Financial Protectionism??

Andrew K Rose  of UC Berkeley and Tomasz Wieladek of BoE have this nice paper on the topic. It is perhaps the first paper on the topic (the authors also say so).

In the paper authors point to this interesting idea call protectionism measures by banks. When a bank gets nationalised does it lower its lending to international players? Does it charge higher interest rates?

The “Great Recession” which engulfed the world in 2008-09 is frequently compared  to the Great Depression of the early 1930s.  Many economists blame trade protectionism for  deepening, spreading, and/or lengthening the Great Depression.  This time around, there is  only muted evidence of traditional trade protectionism, at least thus far. But the public  sector has made substantial interventions in financial markets around the world, particularly  in the banking sector, while cross-border bank lending has fallen. In this study we ask if  government support for banks has reduced foreign lending to the UK and resulted in a new  type of protectionism: financial protectionism. 

The Bank of England May 2009 Inflation Report documents that in the years before  the global financial crisis, foreign lenders contributed substantially to the growth of lending  to UK residents. Following the global financial crisis this type of foreign  lending to the UK  economy has fallen drastically. If this decline is temporary, due to, for example, increased  risks in the UK economy as a result of the recession, foreign lenders will probably re-enter  the UK market once the recovery is entrenched. On the other hand, if this phenomenon is  longer lasting, possibly due to financial protectionism, the lack of access to foreign capital means that UK households and firms will need to roll over maturing loans over with  alternative sources of funding.

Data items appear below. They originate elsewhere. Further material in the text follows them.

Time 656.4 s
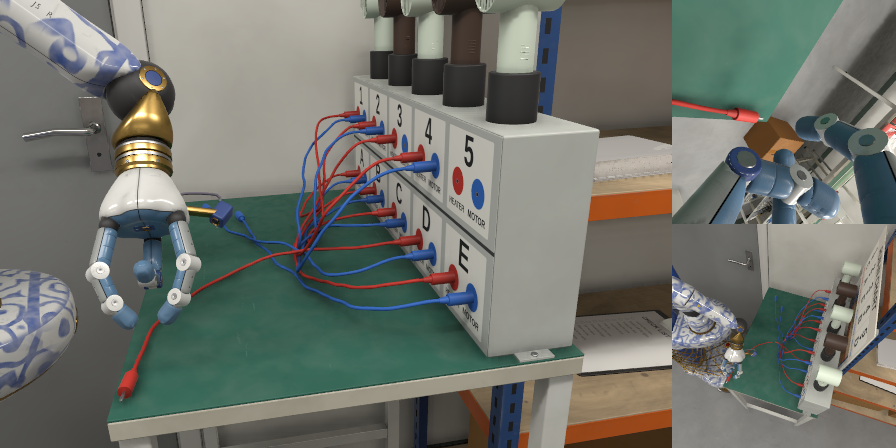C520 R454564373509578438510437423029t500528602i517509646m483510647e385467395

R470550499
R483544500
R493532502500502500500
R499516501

Whether or not the decline in foreign lending is a result of  financial protectionism has therefore important implications for UK financial and monetary  policy.

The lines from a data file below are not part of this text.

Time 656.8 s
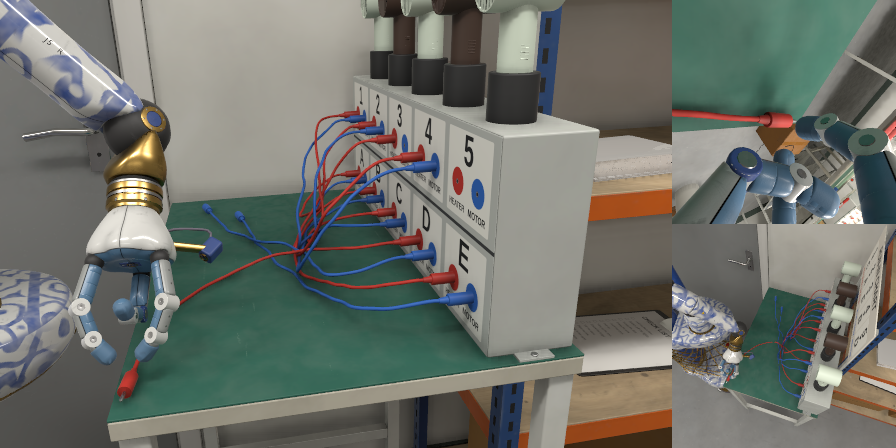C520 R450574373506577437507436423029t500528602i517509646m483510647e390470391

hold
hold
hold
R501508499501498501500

They find international banks in UK seem to be engaging in fin protectionism:

We think of financial protectionism as a nationalistic change in banks’ lending  behaviour, as the result of public intervention, which leads domestic banks either to lend  less or at higher interest rates to foreigners. In this study, we take advantage of a panel data  set on bank activity collected by the Bank of England.  This data set covers all banks, both  foreign and domestic, which operating in the UK.  Our data spans 1997Q3 through 2010Q1,  a period characterized by the most significant international financial crisis in decades,  during which a number of British and foreign banks were nationalised or supported with not need to rely on explicit state support for their survival.  As such, this heterogeneity means that our data set is ideally suited to testing for financial protectionism.  

Our main focus is the fraction of domestic (British) loans a bank makes as a fraction  of its total loan activity, a ratio we refer to as the “loan mix,” though we also investigate interest rates.  Our key finding is that after nationalisation, foreign banks reduced British as a share of total lending by about eleven percentage points, and increased interest rates on new loans to UK residents by 70 basis points.  By way of comparison, nationalisation does not seem to affect either the lending or interest rate decisions of British banks.  These results are robust to a variety of perturbations to the underlying empirical model.  Succinctly, foreign nationalised banks seem to have engaged in financial protectionism, which British nationalised banks have not capital injections and/or loan guarantees.

Hmmm…Very interesting…

The authors add:

Our main message from this study is that the behaviour of foreign banks operating in  the UK seems to be consistent with financial protectionism.  Both the microeconomic causes  of this behaviour and its macroeconomic consequences (if any) remain unknown. We leave  those important issues for future research

All this actually undermines the efficiency of the international finance centre like UK. If foreign banks start lowering credit and hiking interest rates to UK customers themselves, why should they host them? On knowing these results, would UK banks start their own protectionism as well? What about other financial centres? Would they follow?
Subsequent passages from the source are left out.